Como tudo que é demais enjoa, a sucessão de ataques, saltos, fugas e transformações. Sem oferecer maior interesse pela narrativa, "Piratas" gera o que menos se espera de uma aventura: tédio.


Filme exagera nos efeitos e causa tédio


Elenco
Johnny Depp (Capitão Jack Sparrow)
Orlando Bloom (Wil Turner)
Keira Knightley (Elizabeth Swann)
Geoffrey Rush (Capitão Barbossa)
Jonathan Pryce (Governador Weatherby Swann)
Bill Nighy (Davy Jones)
Chow Yun-Fat (Capitão Sao Feng)
Tom Hollander (Lorde Cuttler Beckett)
Stellan Skarsgard (Bill Turner)
Kevin McNally (Joshamee Gibbs)
Jack Davenport (Almirante James Norrington)
Mackenzie Crook (Ragetti)
Lee Arenberg (Pintel)
Martin Klebba (Marty)
Greg Ellis (Tenente Groves)
Reggie Lee (Tai Huang)
David Bailie (Cotton)
Naomie Harris (Tia Dalma)
Sergio Calderón (Capitão Villanueva)
Keith Richards (Pai de Jack Sparrow)


Ficha Técnica
Título Original: Pirates of the Caribbean: At World's End
Gênero: Aventura
Tempo de Duração: 168 minutos
Ano de Lançamento (EUA): 2007
Hot Site: http://www.adorocinema.com/hotsites/piratas-do-caribe
Estúdio: Jery Bruckheimer Films / Walt Disney Pictures
Distribuição: Buena Vista Pictures
Direção: Gore Verbinski
Roteiro: Ted Elliott e Terry Rossio, baseado nos personagens criados por Stuart Beattie, Ted Elliott, Terry Rossio e Jay Wolpert
Produção: Jerry Bruckheimer
Música: Hans Zimmer
Fotografia: Dariusz Wolski
Desenho de Produção: Rick Heinrichs
Direção de Arte: John Dexter
Figurino: Liz Dann e Penny Rose
Edição: Stephen E. Rivkin e Craig Wood
Efeitos Especiais: Industrial Light & Magic / Proof / The Orphanage


Curiosidades
- Precedido por Piratas do Caribe - A Maldição do Pérola Negra (2003) e Piratas do Caribe - O Baú da Morte (2006).


- Piratas do Caribe - O Baú da Morte e Piratas do Caribe - No Fim do Mundo foram rodados simultaneamente, com o lançamento dos filmes ocorrendo com a diferença de um ano.

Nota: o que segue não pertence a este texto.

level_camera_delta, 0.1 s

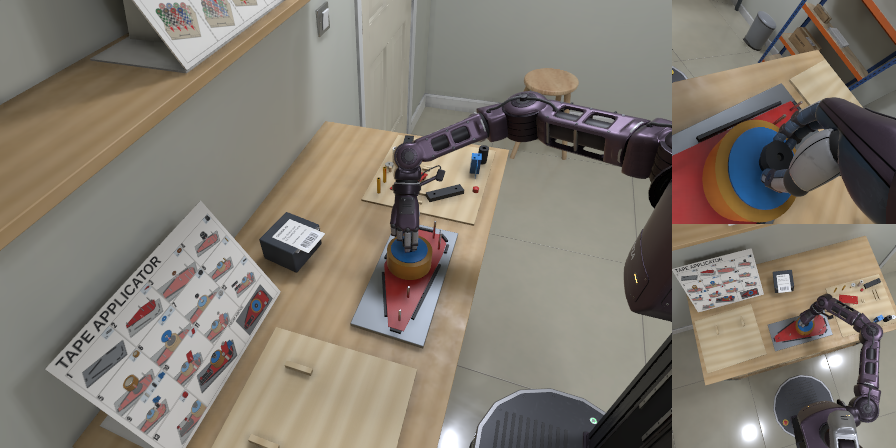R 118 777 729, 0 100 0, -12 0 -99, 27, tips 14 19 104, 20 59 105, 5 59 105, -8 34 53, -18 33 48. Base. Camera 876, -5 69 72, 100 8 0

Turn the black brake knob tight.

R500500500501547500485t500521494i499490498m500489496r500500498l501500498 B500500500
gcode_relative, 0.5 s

- As filmagens de ambas as sequências foram realizadas entre março e setembro de 2005.


- As filmagens do 3º filme tiveram início sem que o roteiro final estivesse concluído.


- O músico Keith Richards, da banda Rolling Stones, aceitou o convite para fazer uma participação especial como o pai do capitão Jack Sparrow. Johnny Depp, intérprete de Sparrow, declarou após o lançamento do 1º filme que se baseou no músico para compôr o personagem.


- Lançado em 769 salas do Brasil, com 679 cópias. Trata-se do maior lançamento da Disney nos cinemas brasileiros até então.


- O orçamento de Piratas do Caribe - No Fim do Mundo foi de US$ 200 milhões.